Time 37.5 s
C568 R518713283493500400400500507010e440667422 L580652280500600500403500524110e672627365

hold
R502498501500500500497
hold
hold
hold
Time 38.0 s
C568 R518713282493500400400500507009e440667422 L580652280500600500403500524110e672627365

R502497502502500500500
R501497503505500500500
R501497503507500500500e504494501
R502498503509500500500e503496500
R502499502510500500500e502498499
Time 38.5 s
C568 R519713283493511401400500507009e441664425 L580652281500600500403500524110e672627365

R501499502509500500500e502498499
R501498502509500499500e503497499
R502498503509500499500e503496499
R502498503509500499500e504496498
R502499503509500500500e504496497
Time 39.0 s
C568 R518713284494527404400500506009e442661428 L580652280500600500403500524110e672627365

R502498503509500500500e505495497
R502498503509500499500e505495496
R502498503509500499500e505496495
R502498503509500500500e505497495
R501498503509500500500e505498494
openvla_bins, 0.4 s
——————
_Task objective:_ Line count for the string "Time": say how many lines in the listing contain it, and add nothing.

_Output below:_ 4